In this modified astable multivibrator circuit the forward voltage drop of the diode D1 is always ignored, and the timing formulas are given as

$$ t_1 = \ln(2)R_1C_1, \quad t_2 = \ln(2)R_2C_1. $$

If you take \$R_1 = R_2\$ and ignore the diode voltage drop, you achieve %50 duty cycle.
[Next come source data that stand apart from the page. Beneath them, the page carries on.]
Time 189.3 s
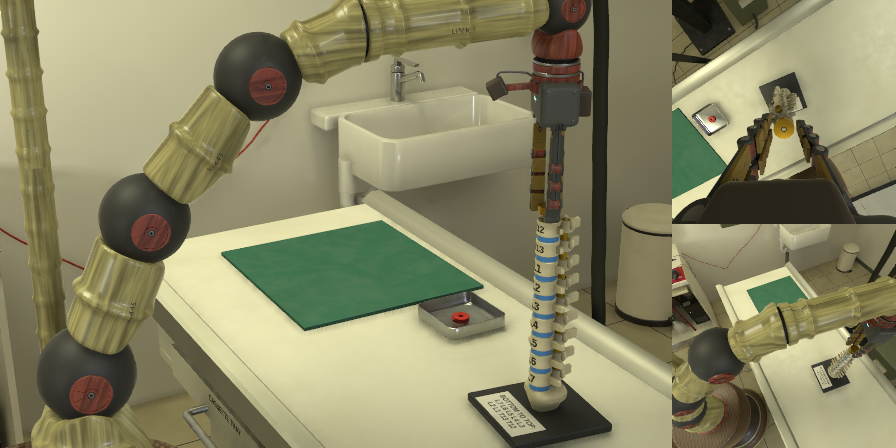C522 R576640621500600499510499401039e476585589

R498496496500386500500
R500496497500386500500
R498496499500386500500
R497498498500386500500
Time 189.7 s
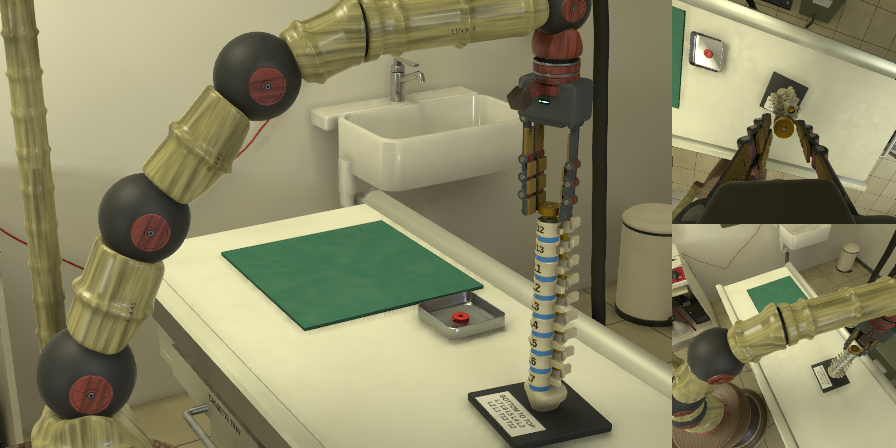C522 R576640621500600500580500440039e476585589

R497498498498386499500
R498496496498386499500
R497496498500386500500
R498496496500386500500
But, what happens if we don't ignore the diode voltage drop?

Suppose that the forward voltage drop of D1 is \$V_D\$. The voltage at pin 5 will be \$\dfrac{2}{3}V_{cc}\$.

The most general form of capacitor charging equation is

$$ v_c(t) = V_s + \left[ v_c(t_0) - V_s \right] e^{-\dfrac{t-t_0}{RC}}, \quad t\ge t_0. $$

If we rearrange the terms to get the time difference, we get

$$ \Delta t = t - t_0 = RC \ln \left[ \dfrac{V_s - v_c(t_0)}{V_s - v_c(t)} \right] . $$

Where, \$v_c(t)\$ is the function of capacitor voltage, \$V_s\$ is the source voltage.
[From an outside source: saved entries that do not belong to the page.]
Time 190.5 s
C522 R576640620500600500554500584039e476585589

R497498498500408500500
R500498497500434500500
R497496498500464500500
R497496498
During the on-time, the capacitor C1 will charge from \$\dfrac{1}{3}V_{cc}\$ to \$\dfrac{2}{3}V_{cc}\$ over R1. The supply voltage this R-C network sees is \$V_{cc}-V_D\$.
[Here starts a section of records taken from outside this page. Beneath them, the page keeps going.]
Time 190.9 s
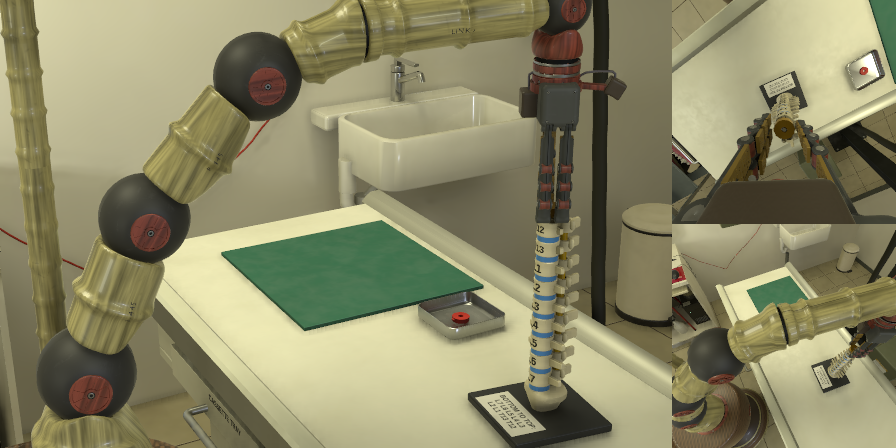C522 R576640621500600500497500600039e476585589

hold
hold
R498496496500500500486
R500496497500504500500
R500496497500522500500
$$ t_1 = R_1C_1 \ln \left[ \dfrac{V_{cc} - V_D - \dfrac{1}{3}V_{cc}}{V_{cc} - V_D - \dfrac{2}{3}V_{cc}} \right] = R_1C_1 \ln \left[ \dfrac{\dfrac{2}{3}V_{cc} - V_D}{\dfrac{1}{3}V_{cc} - V_D} \right] = R_1C_1 \ln \left[ 1 + \dfrac{V_{cc}}{V_{cc} - 3V_D} \right] $$

During the discharge, D1 has no effect. So, similarly, \$t_2\$ will be

$$ t_2 = R_2C_1 \ln \left[ \dfrac{V_{cc} - \dfrac{1}{3}V_{cc}}{V_{cc} - \dfrac{2}{3}V_{cc}} \right] = \ln(2) R_2C_1. $$

Then the period of the oscillation is

$$ \boxed{T = t_1 + t_2 = R_1C_1 \ln \left[ 1 + \dfrac{V_{cc}}{V_{cc} - 3V_D} \right] + \ln(2) R_2C_1}. $$

And the frequency is

$$ \boxed{f = \dfrac{1}{T} = \dfrac{1}{t_1 + t_2} = \dfrac{1}{R_1C_1 \ln \left[ 1 + \dfrac{V_{cc}}{V_{cc} - 3V_D} \right] + \ln(2) R_2C_1}}. $$

(Adapted from this question.)


Compensation of The Error Due To Diode Forward Voltage Drop

We want to make the on and off times are equal. That is

$$ t_1 = t_2. $$

Then,

$$ R_1C_1 \ln \left[ 1 + \dfrac{V_{cc}}{V_{cc} - 3V_D} \right] = \ln(2) R_2C_1,\\ \ln \left[ 1 + \dfrac{V_{cc}}{V_{cc} - 3V_D} \right] = \dfrac{R_2}{R_1} \ln(2),\\ \boxed{R_1 = R_2 \dfrac{\ln(2)}{\ln \left[ 1 + \dfrac{V_{cc}}{V_{cc} - 3V_D} \right]} \quad\quad \text{or} \quad\quad R_2 = R_1 \dfrac{\ln \left[ 1 + \dfrac{V_{cc}}{V_{cc} - 3V_D} \right]}{\ln(2)}}. $$

You have to choose \$R_1\$ and \$R_2\$ proportional to each other like this in order to achieve precisely symmetrical 50% duty cycle.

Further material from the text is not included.